Once something has proven itself, we scale it rapidly, moving towards unified ways of working and technology. The challenge of such a transformation is that you have to play chess on many boards simultaneously. It is evident that it is not just about building technology; it also impacts the entire organisation. It requires a lot from our teams, from recruitment, and from extensive training programs to develop future skills. Furthermore, entirely new insights are required regarding governance of AI agents – a completely new field of work. For example, how do you ensure the right safeguards when deploying an agent farm?

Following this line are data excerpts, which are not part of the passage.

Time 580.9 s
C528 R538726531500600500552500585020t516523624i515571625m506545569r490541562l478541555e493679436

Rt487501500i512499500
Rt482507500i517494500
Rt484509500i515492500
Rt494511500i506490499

Empowerment and democratizing technology

What I personally find one of the most intellectually interesting aspects is how technology democratizes. In the past, business teams had to submit requests to IT to develop something, and developers would then get to work. Now, there is much empowerment for professionals: everyone can experiment with technology and create applications that provide immediate value. For example, through prompt engineering. This is fantastic because it creates innovative capacity in the areas where people know what is needed. At the same time, it is important not to allow total freedom, as quality and reliability must be safeguarded. Balancing speed and caution must therefore be actively guided by the board.
 

This article is from the Eye on Finance magazine. Download the PDF (Dutch) here for more insights on Agentic AI and the financial sector, or explore the other articles below.



Summary

ING’s Pinar Abay highlights how agentic AI accelerates retail banking, especially in mortgages, customer interactions, and data processing. ING aims to lead the market by scaling proven AI solutions quickly while keeping strict safety guardrails to maintain customer trust. The technology transforms operations, empowers teams to experiment, and requires new governance models. Balancing innovation speed with reliability is central to ING’s growth strategy.